Although the present invention has been described with reference to the preferred embodiment thereof, it will be understood that the invention is not limited to the details thereof. Various substitutions and modifications have suggested in the foregoing description, and other will occur to those of ordinary skill in the art.
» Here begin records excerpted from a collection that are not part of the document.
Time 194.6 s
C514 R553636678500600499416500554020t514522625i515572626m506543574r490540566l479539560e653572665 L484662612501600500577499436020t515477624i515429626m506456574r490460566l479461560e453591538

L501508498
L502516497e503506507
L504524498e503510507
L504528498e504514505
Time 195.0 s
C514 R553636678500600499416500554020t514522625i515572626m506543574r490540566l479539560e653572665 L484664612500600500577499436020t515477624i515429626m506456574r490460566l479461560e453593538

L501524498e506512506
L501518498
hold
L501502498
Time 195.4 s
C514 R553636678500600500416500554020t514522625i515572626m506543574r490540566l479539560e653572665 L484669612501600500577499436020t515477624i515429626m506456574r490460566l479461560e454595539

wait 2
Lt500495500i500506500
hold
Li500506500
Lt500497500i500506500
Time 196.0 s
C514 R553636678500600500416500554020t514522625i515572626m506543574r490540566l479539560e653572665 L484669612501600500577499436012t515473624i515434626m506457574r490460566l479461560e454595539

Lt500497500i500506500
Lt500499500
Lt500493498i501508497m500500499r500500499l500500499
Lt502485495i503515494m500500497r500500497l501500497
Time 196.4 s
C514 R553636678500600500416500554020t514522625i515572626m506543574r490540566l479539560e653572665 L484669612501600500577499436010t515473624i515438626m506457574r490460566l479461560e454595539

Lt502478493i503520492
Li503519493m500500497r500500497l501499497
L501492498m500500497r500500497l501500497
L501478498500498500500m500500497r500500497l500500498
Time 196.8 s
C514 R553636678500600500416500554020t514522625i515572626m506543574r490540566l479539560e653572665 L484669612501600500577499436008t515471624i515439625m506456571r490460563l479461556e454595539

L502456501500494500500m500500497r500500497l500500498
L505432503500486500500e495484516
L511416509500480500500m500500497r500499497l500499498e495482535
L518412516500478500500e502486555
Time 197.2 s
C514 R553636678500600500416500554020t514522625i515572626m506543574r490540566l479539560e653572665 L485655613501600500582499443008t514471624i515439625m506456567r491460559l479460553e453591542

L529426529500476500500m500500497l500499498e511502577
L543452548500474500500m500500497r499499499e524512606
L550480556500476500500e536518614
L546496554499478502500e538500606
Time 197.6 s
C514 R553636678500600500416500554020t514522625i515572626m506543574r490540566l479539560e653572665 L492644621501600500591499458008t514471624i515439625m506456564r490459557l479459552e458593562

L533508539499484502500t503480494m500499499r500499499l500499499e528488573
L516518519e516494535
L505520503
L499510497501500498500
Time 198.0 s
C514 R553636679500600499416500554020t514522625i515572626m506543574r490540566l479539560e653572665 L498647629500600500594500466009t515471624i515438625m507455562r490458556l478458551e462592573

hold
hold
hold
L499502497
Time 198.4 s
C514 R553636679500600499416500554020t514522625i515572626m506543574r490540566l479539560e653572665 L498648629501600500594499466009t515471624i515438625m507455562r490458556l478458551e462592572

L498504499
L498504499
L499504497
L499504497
Therefore, all such substitutions and modifications are intended to be embraced within the scope of the invention as defined in the appended claims.

Claims

1. A field emission display device with flexible gate electrode, comprising:

a cathode plate, comprising

a cathode substrate;

a plurality of cathode units arranged on the cathode substrate;

a plurality of supports arranged on both sides of the cathode substrate, each of the supports comprising a recess on outer bottom face thereof;

a gate electrode comprising a flexible mesh and a plurality of fixing tabs on both ends of the flexible mesh, wherein the fixing tabs are locked into the recess and the flexible mesh is arranged atop the supports;

an anode plate arranged opposing to the cathode plate and comprising

an anode substrate;

an anode unit arranged on the anode substrate;

a sealing spacer arranged on the peripheral of the cathode plate and the peripheral of the anode plate, the sealing spacer pressing the fixing tabs evenly against the cathode plate, whereby a tension force is exerted on the flexible mesh.

2. The field emission display device as in claim 1, wherein the flexible mesh is made of invar, which comprises alloy of Fe, Ni and C.

3. The field emission display device as in claim 1, wherein the flexible mesh has a thickness equal to or below 200 μm.

4. The field emission display device as in claim 1, wherein the flexible mesh has a thermal expansion coefficient of 8×10⁻⁷˜9×10⁻⁷ 1/° C.

5. The field emission display device as in claim 1, wherein the support is elongated strip.

6. The field emission display device as in claim 1, wherein the support is of pillar shape.

7. The field emission display device as in claim 1, wherein the cathode unit comprises a cathode conductive layer and an emitter layer.

8. The field emission display device as in claim 1, wherein the anode unit comprises an anode conductive layer and a phosphor layer.

9. The field emission display device as in claim 1, wherein the fixing tab is coated with a conductive material to provide a conductive path for the flexible mesh.

10. The field emission display device as in claim 9, wherein the conductive material is a conductive paste.